Sunday, February 10, 2008

The Mother of All Arts: Agrarianism and the Creative Impulse

by Gene Logsdon, 20% off from University Press of Kentucky:

When Gene Logsdon realized that he experienced the same creative joy from working on his farm as he did from writing, he began to suspect that farming itself was a form of art. Thus began his search for the origins of the artistic impulse in the agrarian lifestyle. The Mother of All Arts is the culmination of Logsdon's journey, his account of friendships with farmers and artists driven by the urge to create. He chronicles his long relationship with Wendell Berry and discovers the playful humor of several new agrarian writers. He reveals insights gleaned from conversations with Andrew Wyeth and his family of artists. Through his association with musicians such as Willie Nelson and his involvement with Farm Aid, Logsdon learns how music--blues, jazz, country, and even rock 'n' roll--is rooted in agriculture.

Logsdon sheds new light on the work of rural painters, writers, and musicians and suggests that their art could be created only by those who work intimately with nature.
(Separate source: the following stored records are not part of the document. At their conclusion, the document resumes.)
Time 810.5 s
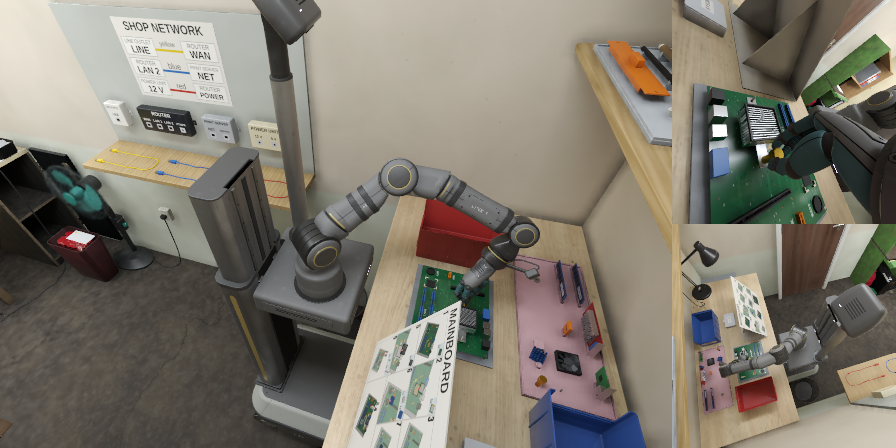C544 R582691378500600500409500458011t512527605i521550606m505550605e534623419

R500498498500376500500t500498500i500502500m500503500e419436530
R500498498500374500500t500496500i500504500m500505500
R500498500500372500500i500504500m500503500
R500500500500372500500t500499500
Unlike the gritty realism or abstract expressionism often favored by contemporary critics, agrarian art evokes familiar feelings of community and comfort. Most important, Logsdon convincingly demonstrates that diminishing the connection between art and nature lessens the social value of both.

Humorous and introspective, The Mother of All Arts is neither conventional cultural criticism nor traditional art criticism. It is a unique, lively meditation on the nature and purpose of art--and on the life well lived--by one of the most original voices of rural America.

Gene Logsdon, a writer and farmer in Upper Sandusky, Ohio, is the author of many books, including Wyeth People, The Contrary Farmer, and the forthcoming novel The Lords of Folly.